Review for Measuring Service in Multi-Class Networks

Review 1

competence contribution presentation summary
0.6 (somewhat familiar with this area of research) 3 (3: Fair contribution) 1 (1: Requires major work) 2 (2: Weak Reject)

The paper addresses an important topic, viz., user verification of network QoS through non-invasive means. The study is focused on router level QoS mechanisms, and provides techniques for users to distinguish between different scheduling mechanisms (Priority, WFQ, EDF) and estimate the parameters of the service.

In my opinion, there seems to be a mismatch between the needs of QoS verification and the methodology adopted in the paper. My primary concern is that the presentation is poor and difficult to follow.

A. The authors fail to distinguish between QoS mechanisms (policing, buffer management, scheduling) at an individual network element, and the network characteristics of the service delivered by the provider to the customer. For instance, a provider may offer a "Gold service" with delay and loss assurances, and may use multiple mechanisms (EDF and priority queueing) within the network to deliver this service. In this network packets of a single class may not travel the same sequence of network nodes, and could become re-ordered. Does it even make sense to model, interpret or validate this NETWORK service using a ROUTER model? Stated in an other way, is there any hope of extending the authors' methodology to a muliple router scenario?

B. The sampling or probing methodology is unclear. The authors mention the use of streams of packets with sequence numbers and timestamps. However, the experimental setup is not quite clear in terms of what are the raw data sampled and how the estimators are constructed. In particular, the statistical estimators used are sensitive to the fact that multiple classes be jointly backlogged at the time of sampling. How is this achieved? If there is unknown cross-traffic, how can we be sure about the backlogged status of the router?

C. The sensitivity of the estimation process to time scales is not adequately explored, especially as "all time scales are not guaranteed to infer the same scheduler" and hence "the final decision is made by using the majority rule over all time scales."

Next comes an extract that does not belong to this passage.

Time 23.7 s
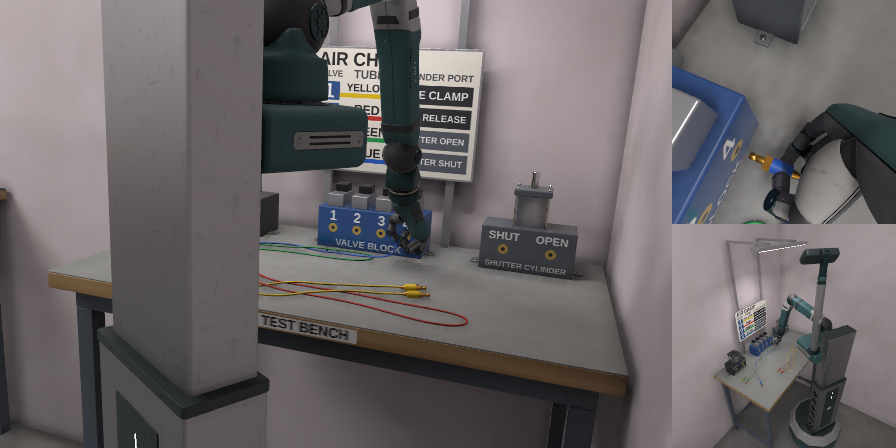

I would ask that the paper be rejected in its current form, with the recommendation that the authors work more on the justification for and presentation of the work.

Review 2

competence contribution presentation summary
0.6 (somewhat familiar with this area of research) 2 (2: Marginal contribution) 5 (5: Very good) 2 (2: Weak Reject)

This paper describes how to infer the service discipline used in a router, and after that infer service parameters for different classes, using a passive monitoring approach, and hypothesis testing techniques.

I have several concerns about the paper:

1. I can't think of practical use of the solution, especially given its relative complexity. For example, wouldn't a service provider document and tell its clients the kind of service that their routers provide, and

what performance properties users can expect?

2. The monitoring approach is only shown to work if the performance monitored is due to processing by a single router. In practice, performance can only be observed for an end-to-end path, with > 1 hops, and possibly heterogeneous service disciplines used in different hops. Will these techniques still work? If not, then paper's only addressing a toy problem.

3. The experimental results address simplified cases, e.g. only EDF vs SP vs WFQ for possible disciplines, and two WFQ rates for parameter discovery. They don't not convince that they will generalize to cases in which the possible candidate disciplines are more diverse (including other algorithms or even combination of algorithms), or when an WFQ is shared by flows with many different rates, and some of these rates are close to each other.

In summary, while I find such use of the estimation/hypothesis testing theory interesting, I'm skeptical about the need and practicality of the proposed solutions.

Review 3

competence contribution presentation summary
0.6 (somewhat familiar with this area of research) 3 (3: Fair contribution) 5 (5: Very good) 4 (4: Weak Accept)

The paper provides a statistical technique for inferring the type of scheduling used by a switch, and certain parameters of the inferred scheduler. The data for the inference is the empirical service envelopes of traffic through the router. A maximum likelihood estimator for a Gaussian parameterization of the envelopes is developed. The authors carry out some experimental evaluations.

This seems a reasonably interesting paper, applying rigorous statistical techniques to a networking problem.

Some comments:

1) Can the authors provide some more argument on how the results of their inference would be used in practice? What actions would end-points or applications take on the basis of the results.

2) What are the limitations of the Gaussian approach. Does this limit the applicability to inference on highly aggregated flows? It seems the approach should generalize without this assumption, although at the cost of some additional complexity.

3) What is the behavior of the inference if the actual discipline does not belong to one of the classes considered in the model? Can one use the maximizing likelihood in a statistical test of the hypothesis that the actual discipline is among the model class?